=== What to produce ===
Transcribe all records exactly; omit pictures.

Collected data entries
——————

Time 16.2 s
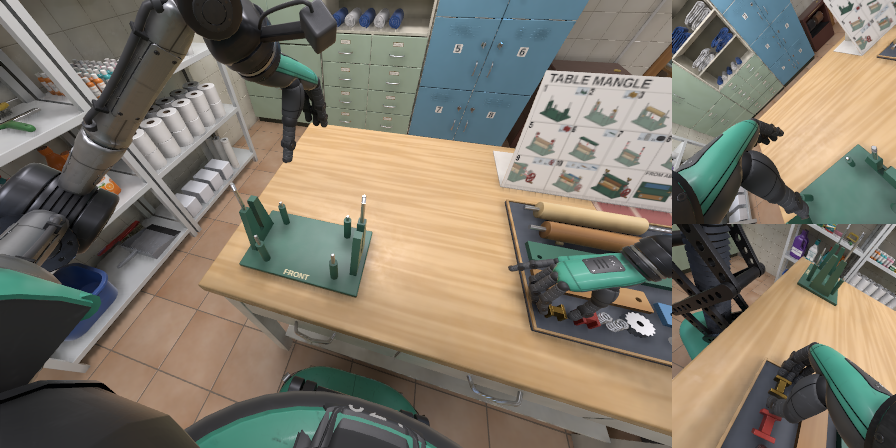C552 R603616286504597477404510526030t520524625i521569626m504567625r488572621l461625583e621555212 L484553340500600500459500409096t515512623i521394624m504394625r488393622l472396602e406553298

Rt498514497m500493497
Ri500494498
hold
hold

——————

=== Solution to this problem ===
Time 16.2 s
C552 R603616286504597477404510526030t520524625i521569626m504567625r488572621l461625583e621555212 L484553340500600500459500409096t515512623i521394624m504394625r488393622l472396602e406553298

Rt498514497m500493497
Ri500494498
hold
hold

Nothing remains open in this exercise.